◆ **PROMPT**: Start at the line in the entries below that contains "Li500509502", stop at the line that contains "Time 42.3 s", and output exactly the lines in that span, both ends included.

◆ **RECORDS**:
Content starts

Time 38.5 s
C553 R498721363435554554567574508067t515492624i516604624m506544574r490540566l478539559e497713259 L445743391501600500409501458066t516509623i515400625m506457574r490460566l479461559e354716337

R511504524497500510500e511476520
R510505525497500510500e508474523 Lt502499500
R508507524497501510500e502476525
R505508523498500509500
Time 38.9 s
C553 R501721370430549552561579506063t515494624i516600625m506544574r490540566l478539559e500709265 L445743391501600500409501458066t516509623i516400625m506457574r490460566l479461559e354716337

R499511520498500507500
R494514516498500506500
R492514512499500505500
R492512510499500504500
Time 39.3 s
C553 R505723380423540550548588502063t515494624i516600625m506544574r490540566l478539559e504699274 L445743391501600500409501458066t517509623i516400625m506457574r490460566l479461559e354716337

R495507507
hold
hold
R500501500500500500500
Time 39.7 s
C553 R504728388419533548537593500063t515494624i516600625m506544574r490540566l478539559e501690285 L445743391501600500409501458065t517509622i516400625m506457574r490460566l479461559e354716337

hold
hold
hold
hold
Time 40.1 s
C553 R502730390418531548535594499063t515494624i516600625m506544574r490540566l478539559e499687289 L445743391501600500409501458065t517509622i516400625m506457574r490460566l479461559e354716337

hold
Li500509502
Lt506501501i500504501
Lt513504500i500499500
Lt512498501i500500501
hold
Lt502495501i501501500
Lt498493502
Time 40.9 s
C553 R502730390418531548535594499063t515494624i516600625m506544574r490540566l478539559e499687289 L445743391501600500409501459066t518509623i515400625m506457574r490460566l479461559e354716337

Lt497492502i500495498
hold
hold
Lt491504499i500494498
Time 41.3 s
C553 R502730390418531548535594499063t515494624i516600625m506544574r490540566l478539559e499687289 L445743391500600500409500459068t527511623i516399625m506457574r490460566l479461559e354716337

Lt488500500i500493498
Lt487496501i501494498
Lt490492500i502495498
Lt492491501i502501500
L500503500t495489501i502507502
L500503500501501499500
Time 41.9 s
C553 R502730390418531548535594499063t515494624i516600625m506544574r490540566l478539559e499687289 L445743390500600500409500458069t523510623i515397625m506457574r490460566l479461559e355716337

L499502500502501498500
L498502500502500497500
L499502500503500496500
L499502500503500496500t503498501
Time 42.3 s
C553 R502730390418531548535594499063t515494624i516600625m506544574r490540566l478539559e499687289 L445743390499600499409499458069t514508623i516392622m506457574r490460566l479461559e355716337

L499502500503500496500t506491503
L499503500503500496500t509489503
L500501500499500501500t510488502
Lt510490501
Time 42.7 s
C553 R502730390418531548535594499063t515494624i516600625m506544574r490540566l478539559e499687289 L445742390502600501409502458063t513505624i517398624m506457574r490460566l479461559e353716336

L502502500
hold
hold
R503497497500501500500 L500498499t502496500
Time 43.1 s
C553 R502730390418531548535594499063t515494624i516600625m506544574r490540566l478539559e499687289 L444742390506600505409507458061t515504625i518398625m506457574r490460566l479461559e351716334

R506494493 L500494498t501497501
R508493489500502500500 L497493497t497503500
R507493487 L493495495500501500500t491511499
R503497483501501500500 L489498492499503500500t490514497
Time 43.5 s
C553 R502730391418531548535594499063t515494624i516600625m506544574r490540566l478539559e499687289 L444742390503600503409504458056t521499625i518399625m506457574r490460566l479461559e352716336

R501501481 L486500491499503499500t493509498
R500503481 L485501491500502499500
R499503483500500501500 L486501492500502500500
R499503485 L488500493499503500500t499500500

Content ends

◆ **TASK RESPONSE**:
Li500509502
Lt506501501i500504501
Lt513504500i500499500
Lt512498501i500500501
hold
Lt502495501i501501500
Lt498493502
Time 40.9 s
C553 R502730390418531548535594499063t515494624i516600625m506544574r490540566l478539559e499687289 L445743391501600500409501459066t518509623i515400625m506457574r490460566l479461559e354716337

Lt497492502i500495498
hold
hold
Lt491504499i500494498
Time 41.3 s
C553 R502730390418531548535594499063t515494624i516600625m506544574r490540566l478539559e499687289 L445743391500600500409500459068t527511623i516399625m506457574r490460566l479461559e354716337

Lt488500500i500493498
Lt487496501i501494498
Lt490492500i502495498
Lt492491501i502501500
L500503500t495489501i502507502
L500503500501501499500
Time 41.9 s
C553 R502730390418531548535594499063t515494624i516600625m506544574r490540566l478539559e499687289 L445743390500600500409500458069t523510623i515397625m506457574r490460566l479461559e355716337

L499502500502501498500
L498502500502500497500
L499502500503500496500
L499502500503500496500t503498501
Time 42.3 s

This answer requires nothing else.